Wasowicz, "Bu durum, oldukça şaşırtıcı. Darwin döneminden beri biyologlar, kuşların yalnızca etli meyveli bitki tohumlarını taşıyabileceğini düşünüyordu. Ancak Surtsey’deki bitkilerin hiçbirinin etli meyvesi yok. Adadaki tohumların neredeyse tamamı, martıların dışkısıyla taşınmıştır" diye ifade etti.

Son yıllarda gri foklar da adanın biyolojik çeşitliliğine katkıda bulundu. Surtsey'i katil balinalardan korunmak için güvenli bir alan olarak kullanan fokların dışkılarındaki azot zengini besinler, adanın gelişen ekosistemini daha da güçlendiriyor.

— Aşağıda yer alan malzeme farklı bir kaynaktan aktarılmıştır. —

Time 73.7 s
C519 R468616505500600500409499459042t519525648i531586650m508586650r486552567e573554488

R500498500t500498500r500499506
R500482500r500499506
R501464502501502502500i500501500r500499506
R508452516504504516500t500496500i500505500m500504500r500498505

Bilim insanlarına göre Surtsey, doğanın tahrip olduktan sonra toparlanmasının tek bir doğrusal yolda ilerlemediğini ve pek çok bazen beklenmedik faktörün bu süreci etkilediğini göstermektedir.
Ancak araştırmacılar, okyanus dalgalarının gri fokların üreme alanını aşındırmaya başladığı ve bu alanın yüzyıl sonuna kadar tamamen kaybolabileceği konusunda uyarıyor.

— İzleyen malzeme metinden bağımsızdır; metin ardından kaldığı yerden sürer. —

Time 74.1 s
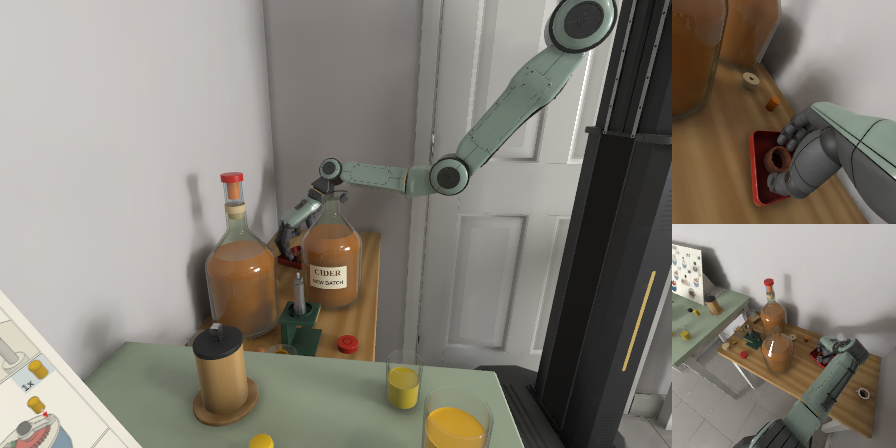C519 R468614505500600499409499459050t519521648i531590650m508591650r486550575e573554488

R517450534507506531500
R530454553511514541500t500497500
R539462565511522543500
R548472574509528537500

Buna rağmen, Surtsey'in mirasının kalıcı olacağı vurgulanıyor. Ada, savaş, kirlilik ya da sanayi gibi etkilere maruz kalmış bölgelerin onarımı için kıymetli bir örnek teşkil ediyor.

Wasowicz, "Doğaya yeterince alan tanındığında, her zaman geri dönüş yolunu bulur; çoğu zaman bu süreç beklediğimizden daha hızlı ve yaratıcı olabilir" ifadelerini kullandı.

Vilmundardóttir ise Surtsey’in koruma altına alınmasını İzlanda’nın insanlığa sunduğu önemli bir hediye olarak nitelendirdi ve ekledi:
"Ana karada insan etkisi her yerde hissedilirken, Surtsey’de kendimi doğanın içinde gibi hissediyorum. Duyduğunuz tek ses kuşların cıvıltıları."